We are looking for new colleagues! Check out our vacancies.

The A/B effect: bad news for lovers of evidence-based decisions

Bad news for lovers of evidence-based decision-making: new research from Michelle Meyer and colleagues (2019) shows that conducting experiments to base decisions on evokes resistance. Even if people would not mind if randomly one of the options were implemented.

If it is still unknown which approach will works best, conducting a randomized experiment (popularly popularly called A/B testing) is considered the gold standard of research considered. This is because an experiment can be used to prove which approach will be will be most successful. Yet according to the research of Meyers, many people find conducting an experiment more inappropriate than randomly choosing an approach with no evidence that it will be effective.

Online experiment among students leads to outcry

Meyer opens her paper with anecdotal evidence that conducting experiments can lead to fuss, even when the experiment serves a noble purpose. The U.S. provider of online studies Pearson Education sought to motivate its students to complete study assignments more often complete more often by adding encouraging messages to its products. Based of psychological literature, two approaches were chosen that could be effective could be: encouraging a ‘growth mindset’ (e.g. “No one is born a great programmer. Success takes hours and hours of practice.”) and ‘anchoring of effect’ (e.g.. “Some students tried this question 26 times! Don't worry if it takes you a few tries to get it right.”).

In an online field experiment among thousands of students, both approaches were tested against a control group (the existing version of the online course without encouraging messages). When Pearson made the results of this study public, it prompted a torrent of negative reactions. Take, for example this article in The Washington Post in which Pearson is accused of crossing ethical boundaries by using their students - without their consent - as ‘guinea pigs’ for their their own research goals. One cannot escape the impression that this resistance would not have arisen if Pearson had chosen to arbitrarily implement either both approaches through. Is it then ethically ‘better’ to make decisions based on intuition than on experimental evidence?

The A/B effect: field experimentation Feels more inappropriate than random choice

In a series of 16 experiments among 5873 participants, people appear to find it inappropriate when a field experiment is is conducted to show which of two approaches is most effective, while they do find it appropriate if randomly one of these approaches is conducted. This result emerges in a variety of domains (from health care to the design of self-driving cars) and is independent of education level or knowledge about the domain under study. Meyer calls this the A/B effect.

To illustrate, if it is unknown which of two drugs works best, most participants would prefer that a physician administer either drug A or drug B to everyone, rather than to give one give half the patients one drug and the other half the other in order to figure out which one is most effective.
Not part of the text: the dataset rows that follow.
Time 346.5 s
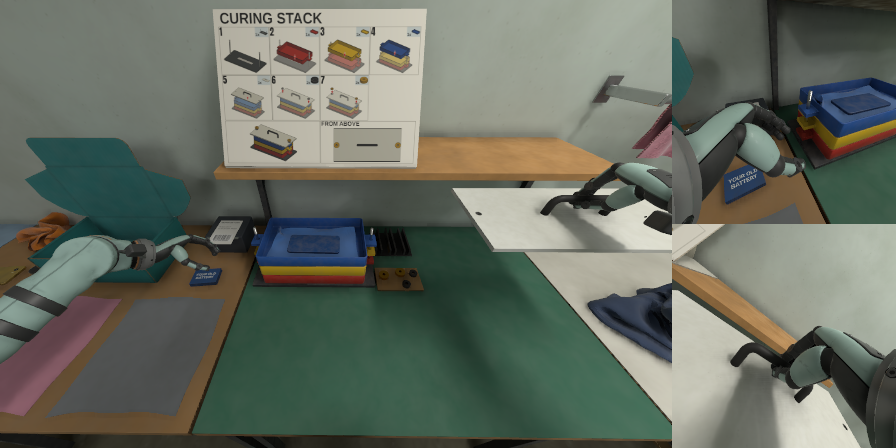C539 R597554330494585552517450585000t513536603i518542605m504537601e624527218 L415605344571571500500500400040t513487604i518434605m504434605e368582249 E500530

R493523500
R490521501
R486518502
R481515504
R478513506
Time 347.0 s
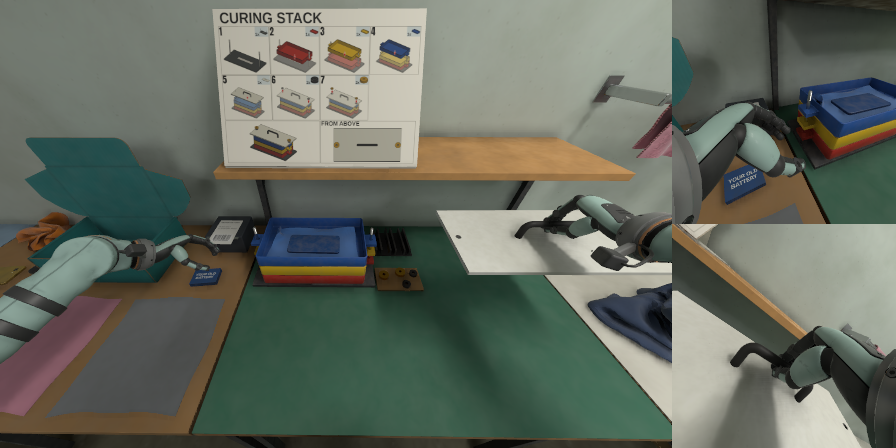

Deciding on intuition is very risky

Apparently, conducting field experiments is intuitively less acceptable to people than randomly choosing one of several options. As far as I am concerned, this is worrisome. The leads decision-makers to be more likely to choose to make a decision make a decision without gathering evidence about what the effect will be. Either because they themselves don't feel good about field experiments, or because they fear that others - customers, voters, (social) media, other stakeholders - will react negatively to it.

This while it is known that making decisions based on intuition is very risky. As a behavioral scientist at Online Dialogue, I conduct online experiments for many different companies and I see back that roughly a quarter of the ideas deliver the intended result. About half of the ideas have no effect at all (and therefore not worth the investment required for implementation). A quarter of the ideas, when implemented, actually cause a deterioration of the situation.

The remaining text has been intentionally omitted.